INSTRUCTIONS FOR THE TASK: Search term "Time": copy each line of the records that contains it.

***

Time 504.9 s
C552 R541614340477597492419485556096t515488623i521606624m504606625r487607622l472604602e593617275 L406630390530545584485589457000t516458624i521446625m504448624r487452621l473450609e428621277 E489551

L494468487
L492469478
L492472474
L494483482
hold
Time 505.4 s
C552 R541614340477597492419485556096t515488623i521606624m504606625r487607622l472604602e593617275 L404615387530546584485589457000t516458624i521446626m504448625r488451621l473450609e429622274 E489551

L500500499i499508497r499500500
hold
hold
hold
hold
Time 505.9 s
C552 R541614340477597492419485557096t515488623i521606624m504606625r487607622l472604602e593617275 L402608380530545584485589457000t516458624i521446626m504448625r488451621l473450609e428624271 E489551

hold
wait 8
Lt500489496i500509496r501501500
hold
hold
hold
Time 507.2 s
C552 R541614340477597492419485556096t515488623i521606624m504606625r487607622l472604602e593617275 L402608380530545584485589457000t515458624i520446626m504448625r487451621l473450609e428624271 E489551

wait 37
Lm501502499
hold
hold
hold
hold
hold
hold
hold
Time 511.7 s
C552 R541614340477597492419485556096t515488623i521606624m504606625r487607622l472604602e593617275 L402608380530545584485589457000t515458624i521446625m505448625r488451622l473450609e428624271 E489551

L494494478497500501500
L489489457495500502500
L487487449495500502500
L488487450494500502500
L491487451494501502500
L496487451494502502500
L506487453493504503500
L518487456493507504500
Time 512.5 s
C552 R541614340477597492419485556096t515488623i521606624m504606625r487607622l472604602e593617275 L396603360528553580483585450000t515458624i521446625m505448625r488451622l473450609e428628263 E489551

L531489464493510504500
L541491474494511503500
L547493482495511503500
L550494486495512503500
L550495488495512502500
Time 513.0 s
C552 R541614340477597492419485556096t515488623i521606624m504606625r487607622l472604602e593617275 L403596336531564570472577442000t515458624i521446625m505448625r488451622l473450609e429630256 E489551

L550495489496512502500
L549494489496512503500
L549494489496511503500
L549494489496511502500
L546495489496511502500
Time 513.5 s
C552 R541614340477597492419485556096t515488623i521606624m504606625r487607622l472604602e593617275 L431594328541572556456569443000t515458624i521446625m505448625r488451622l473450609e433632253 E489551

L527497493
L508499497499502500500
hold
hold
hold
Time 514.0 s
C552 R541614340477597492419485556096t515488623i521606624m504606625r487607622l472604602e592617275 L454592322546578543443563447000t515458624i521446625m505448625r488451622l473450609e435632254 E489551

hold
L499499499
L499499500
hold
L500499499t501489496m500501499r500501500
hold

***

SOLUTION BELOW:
Time 504.9 s
Time 505.4 s
Time 505.9 s
Time 507.2 s
Time 511.7 s
Time 512.5 s
Time 513.0 s
Time 513.5 s
Time 514.0 s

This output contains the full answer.